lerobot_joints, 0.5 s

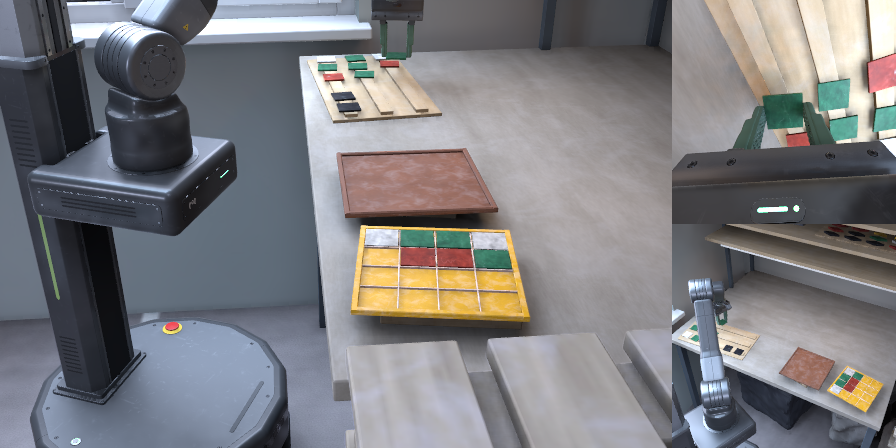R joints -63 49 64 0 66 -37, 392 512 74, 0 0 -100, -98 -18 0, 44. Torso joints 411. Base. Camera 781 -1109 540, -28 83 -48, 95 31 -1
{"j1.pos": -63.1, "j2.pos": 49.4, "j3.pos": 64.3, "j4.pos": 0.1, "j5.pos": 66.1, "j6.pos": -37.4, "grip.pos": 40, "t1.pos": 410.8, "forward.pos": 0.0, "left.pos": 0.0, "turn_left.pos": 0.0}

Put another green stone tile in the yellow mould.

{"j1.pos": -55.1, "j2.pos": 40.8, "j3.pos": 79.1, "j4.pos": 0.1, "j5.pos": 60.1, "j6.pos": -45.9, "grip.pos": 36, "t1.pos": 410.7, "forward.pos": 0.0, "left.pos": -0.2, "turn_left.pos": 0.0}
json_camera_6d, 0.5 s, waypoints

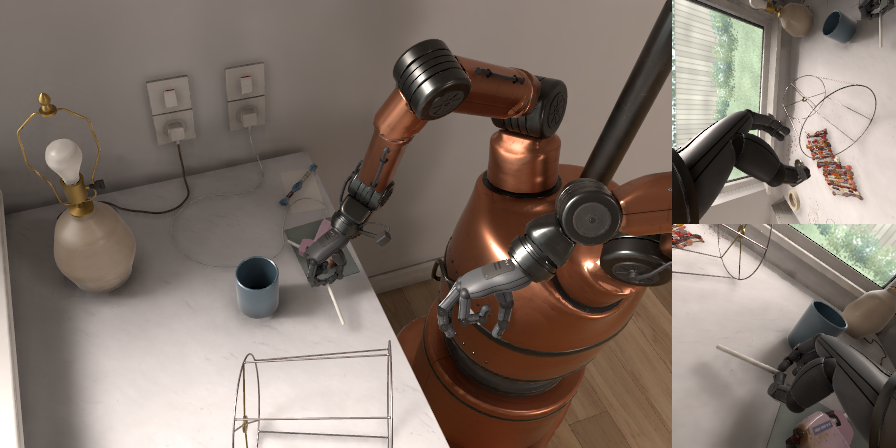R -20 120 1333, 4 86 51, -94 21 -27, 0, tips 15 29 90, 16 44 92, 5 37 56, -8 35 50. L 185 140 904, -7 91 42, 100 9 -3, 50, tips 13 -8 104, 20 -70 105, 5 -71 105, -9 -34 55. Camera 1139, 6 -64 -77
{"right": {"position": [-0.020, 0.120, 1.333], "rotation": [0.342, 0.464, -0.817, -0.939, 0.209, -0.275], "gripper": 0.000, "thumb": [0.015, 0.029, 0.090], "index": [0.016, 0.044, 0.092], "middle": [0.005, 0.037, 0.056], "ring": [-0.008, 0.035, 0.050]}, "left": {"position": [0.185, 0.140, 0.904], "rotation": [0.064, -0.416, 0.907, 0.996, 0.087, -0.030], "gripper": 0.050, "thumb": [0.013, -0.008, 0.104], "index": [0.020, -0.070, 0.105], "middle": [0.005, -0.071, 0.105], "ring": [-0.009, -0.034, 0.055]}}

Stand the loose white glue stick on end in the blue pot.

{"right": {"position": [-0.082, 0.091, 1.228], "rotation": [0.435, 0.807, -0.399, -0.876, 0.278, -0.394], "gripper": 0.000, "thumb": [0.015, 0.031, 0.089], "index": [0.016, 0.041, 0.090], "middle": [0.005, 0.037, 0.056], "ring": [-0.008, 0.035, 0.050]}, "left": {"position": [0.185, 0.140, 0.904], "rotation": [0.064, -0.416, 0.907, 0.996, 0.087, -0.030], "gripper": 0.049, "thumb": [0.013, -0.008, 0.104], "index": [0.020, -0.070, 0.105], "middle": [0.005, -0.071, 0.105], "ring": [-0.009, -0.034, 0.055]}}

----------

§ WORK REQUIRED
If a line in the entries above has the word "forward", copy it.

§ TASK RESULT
{"j1.pos": -63.1, "j2.pos": 49.4, "j3.pos": 64.3, "j4.pos": 0.1, "j5.pos": 66.1, "j6.pos": -37.4, "grip.pos": 40, "t1.pos": 410.8, "forward.pos": 0.0, "left.pos": 0.0, "turn_left.pos": 0.0}
{"j1.pos": -55.1, "j2.pos": 40.8, "j3.pos": 79.1, "j4.pos": 0.1, "j5.pos": 60.1, "j6.pos": -45.9, "grip.pos": 36, "t1.pos": 410.7, "forward.pos": 0.0, "left.pos": -0.2, "turn_left.pos": 0.0}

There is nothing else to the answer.